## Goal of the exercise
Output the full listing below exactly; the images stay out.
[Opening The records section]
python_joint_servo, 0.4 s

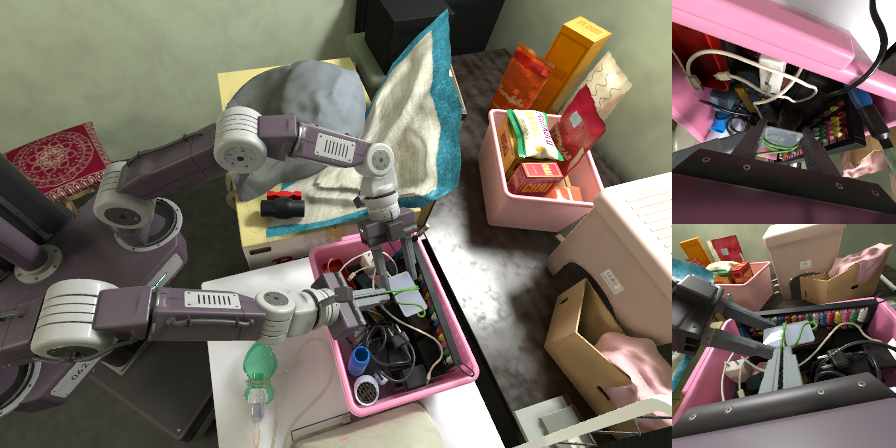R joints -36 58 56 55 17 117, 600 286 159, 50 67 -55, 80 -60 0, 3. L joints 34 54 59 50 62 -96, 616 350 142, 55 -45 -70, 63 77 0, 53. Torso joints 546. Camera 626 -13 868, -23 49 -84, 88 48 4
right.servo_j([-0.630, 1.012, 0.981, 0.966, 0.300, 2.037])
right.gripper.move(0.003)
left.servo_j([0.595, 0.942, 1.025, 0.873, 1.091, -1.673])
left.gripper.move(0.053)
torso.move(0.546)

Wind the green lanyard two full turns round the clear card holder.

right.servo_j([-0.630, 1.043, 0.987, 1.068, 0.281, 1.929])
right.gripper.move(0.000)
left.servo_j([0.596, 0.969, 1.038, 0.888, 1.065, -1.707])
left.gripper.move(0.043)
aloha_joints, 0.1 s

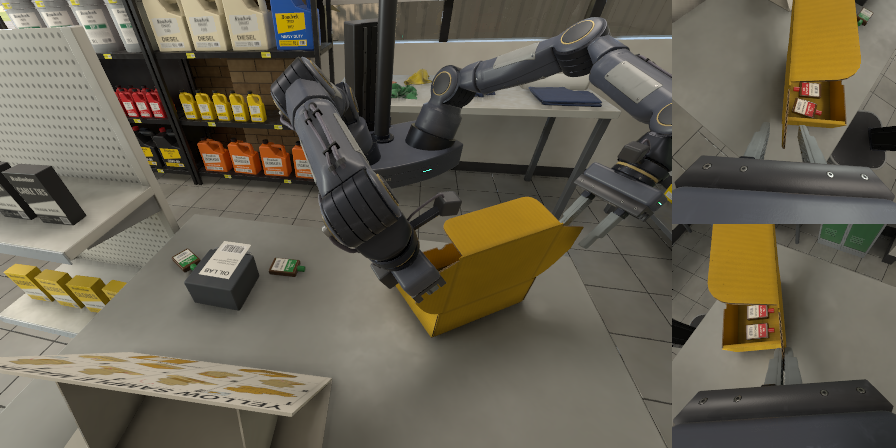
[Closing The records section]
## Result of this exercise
python_joint_servo, 0.4 s

R joints -36 58 56 55 17 117, 600 286 159, 50 67 -55, 80 -60 0, 3. L joints 34 54 59 50 62 -96, 616 350 142, 55 -45 -70, 63 77 0, 53. Torso joints 546. Camera 626 -13 868, -23 49 -84, 88 48 4
right.servo_j([-0.630, 1.012, 0.981, 0.966, 0.300, 2.037])
right.gripper.move(0.003)
left.servo_j([0.595, 0.942, 1.025, 0.873, 1.091, -1.673])
left.gripper.move(0.053)
torso.move(0.546)

Wind the green lanyard two full turns round the clear card holder.

right.servo_j([-0.630, 1.043, 0.987, 1.068, 0.281, 1.929])
right.gripper.move(0.000)
left.servo_j([0.596, 0.969, 1.038, 0.888, 1.065, -1.707])
left.gripper.move(0.043)
aloha_joints, 0.1 s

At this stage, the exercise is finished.